INVESTIGADORES
FLEXER Victoria
congresos y reuniones científicas
Título:
The Effect of Plasma Treatment of Electrodes on the Development of Electrochemically Active Biofilms
Autor/es:
VICTORIA FLEXER; MARQUE, M.; DONOSE, B.C.; VIRDIS, B.; KELLER, J.
Lugar:
Santiago de Querétaro
Reunión:
Conferencia; 64th Annual Meeting of the International Society of Electrochemistry; 2013
Institución organizadora:
International Society of Electrochemistry
Resumen:
In microbial bioelectrochemical systems, whole
cells are used as biocatalysts to catalyse oxidation and reduction reactions.

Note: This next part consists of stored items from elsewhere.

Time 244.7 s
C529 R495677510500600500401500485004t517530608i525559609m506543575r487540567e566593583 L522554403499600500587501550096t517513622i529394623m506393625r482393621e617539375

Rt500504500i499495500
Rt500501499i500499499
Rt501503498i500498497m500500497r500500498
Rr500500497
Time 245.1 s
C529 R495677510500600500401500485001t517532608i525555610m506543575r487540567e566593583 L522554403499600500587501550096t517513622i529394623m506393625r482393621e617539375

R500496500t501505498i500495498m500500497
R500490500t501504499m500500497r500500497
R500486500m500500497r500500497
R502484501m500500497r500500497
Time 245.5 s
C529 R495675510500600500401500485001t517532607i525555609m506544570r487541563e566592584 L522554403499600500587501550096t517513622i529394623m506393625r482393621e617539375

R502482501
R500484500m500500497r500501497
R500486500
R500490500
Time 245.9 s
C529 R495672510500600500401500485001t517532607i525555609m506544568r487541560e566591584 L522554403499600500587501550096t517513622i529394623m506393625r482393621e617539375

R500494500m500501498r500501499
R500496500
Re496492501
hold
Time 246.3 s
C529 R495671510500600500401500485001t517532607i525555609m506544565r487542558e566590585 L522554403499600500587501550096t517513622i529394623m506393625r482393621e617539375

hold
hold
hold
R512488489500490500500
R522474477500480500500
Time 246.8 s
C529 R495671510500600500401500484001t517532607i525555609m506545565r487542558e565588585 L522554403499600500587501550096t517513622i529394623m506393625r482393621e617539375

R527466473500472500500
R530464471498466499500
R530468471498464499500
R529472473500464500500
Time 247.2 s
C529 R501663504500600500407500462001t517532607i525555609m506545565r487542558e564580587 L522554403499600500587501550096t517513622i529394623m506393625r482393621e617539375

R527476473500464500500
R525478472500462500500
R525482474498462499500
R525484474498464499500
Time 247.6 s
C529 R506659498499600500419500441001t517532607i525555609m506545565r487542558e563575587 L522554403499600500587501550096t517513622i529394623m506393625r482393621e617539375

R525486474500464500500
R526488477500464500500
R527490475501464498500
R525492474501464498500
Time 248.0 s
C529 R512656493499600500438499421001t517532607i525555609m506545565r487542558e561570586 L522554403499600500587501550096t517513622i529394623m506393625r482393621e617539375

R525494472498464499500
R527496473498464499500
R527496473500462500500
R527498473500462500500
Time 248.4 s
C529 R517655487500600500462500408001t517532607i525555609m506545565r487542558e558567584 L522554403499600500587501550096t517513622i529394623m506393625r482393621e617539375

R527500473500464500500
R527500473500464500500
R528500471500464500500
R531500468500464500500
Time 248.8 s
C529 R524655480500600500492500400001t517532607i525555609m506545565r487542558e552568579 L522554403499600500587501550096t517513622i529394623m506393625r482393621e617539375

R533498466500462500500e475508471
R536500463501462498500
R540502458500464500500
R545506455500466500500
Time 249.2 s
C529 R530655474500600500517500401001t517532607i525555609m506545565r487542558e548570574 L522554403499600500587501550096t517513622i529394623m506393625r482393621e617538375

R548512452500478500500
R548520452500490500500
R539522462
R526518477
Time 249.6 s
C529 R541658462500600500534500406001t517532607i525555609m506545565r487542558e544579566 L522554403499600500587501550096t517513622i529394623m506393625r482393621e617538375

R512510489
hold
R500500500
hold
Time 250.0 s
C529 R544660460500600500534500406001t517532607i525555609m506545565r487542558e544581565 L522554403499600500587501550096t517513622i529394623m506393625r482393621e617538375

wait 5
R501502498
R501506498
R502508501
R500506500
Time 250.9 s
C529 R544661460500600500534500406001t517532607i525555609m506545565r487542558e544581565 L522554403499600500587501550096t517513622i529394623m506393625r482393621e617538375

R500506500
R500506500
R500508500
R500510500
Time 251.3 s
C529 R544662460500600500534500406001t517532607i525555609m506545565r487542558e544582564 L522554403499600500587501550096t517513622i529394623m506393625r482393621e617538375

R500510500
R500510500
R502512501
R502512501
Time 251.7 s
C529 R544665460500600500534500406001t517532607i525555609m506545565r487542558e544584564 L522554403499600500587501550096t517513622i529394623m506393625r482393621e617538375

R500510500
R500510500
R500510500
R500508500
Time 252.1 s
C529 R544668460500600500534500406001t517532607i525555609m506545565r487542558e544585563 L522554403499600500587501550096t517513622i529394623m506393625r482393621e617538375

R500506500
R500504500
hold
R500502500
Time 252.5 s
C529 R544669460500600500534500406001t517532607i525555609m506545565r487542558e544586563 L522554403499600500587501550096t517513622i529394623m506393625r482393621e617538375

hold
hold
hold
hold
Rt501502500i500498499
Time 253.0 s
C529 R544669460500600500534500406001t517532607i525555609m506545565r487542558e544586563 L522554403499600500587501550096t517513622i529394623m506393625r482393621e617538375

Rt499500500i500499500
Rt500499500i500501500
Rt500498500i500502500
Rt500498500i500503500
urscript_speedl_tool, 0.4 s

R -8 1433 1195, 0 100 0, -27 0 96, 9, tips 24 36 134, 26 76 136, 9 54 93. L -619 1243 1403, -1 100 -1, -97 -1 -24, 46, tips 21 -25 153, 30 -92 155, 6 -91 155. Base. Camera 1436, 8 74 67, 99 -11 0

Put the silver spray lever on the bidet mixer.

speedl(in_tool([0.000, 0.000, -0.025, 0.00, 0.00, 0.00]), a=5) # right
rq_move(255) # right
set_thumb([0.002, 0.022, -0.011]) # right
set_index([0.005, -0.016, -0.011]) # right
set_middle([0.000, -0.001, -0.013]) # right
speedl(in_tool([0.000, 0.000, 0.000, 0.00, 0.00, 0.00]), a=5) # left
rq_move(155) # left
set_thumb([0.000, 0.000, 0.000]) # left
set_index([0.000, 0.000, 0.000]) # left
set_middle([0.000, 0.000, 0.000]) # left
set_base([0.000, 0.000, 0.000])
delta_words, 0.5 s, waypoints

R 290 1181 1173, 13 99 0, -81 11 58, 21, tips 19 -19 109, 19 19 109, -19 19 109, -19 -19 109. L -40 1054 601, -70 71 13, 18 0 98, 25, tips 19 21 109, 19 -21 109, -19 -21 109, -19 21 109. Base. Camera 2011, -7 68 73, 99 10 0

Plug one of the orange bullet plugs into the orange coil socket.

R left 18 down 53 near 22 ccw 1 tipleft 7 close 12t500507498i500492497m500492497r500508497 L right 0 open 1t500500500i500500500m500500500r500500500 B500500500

Microbial fuel cells are the classical and more widely studied example of
bioelectrochemical systems, performing the double task of wastewater treatment
and electricity generation. More recently, the concept has been extended to the
possibility of generating higher value products than electricity. In a typical
microbial system, the anode is used to harvest electrons from wastewater, while
oxidising organic pollutants, with the electrons being used as reducing power
in the cathode to create valuable products.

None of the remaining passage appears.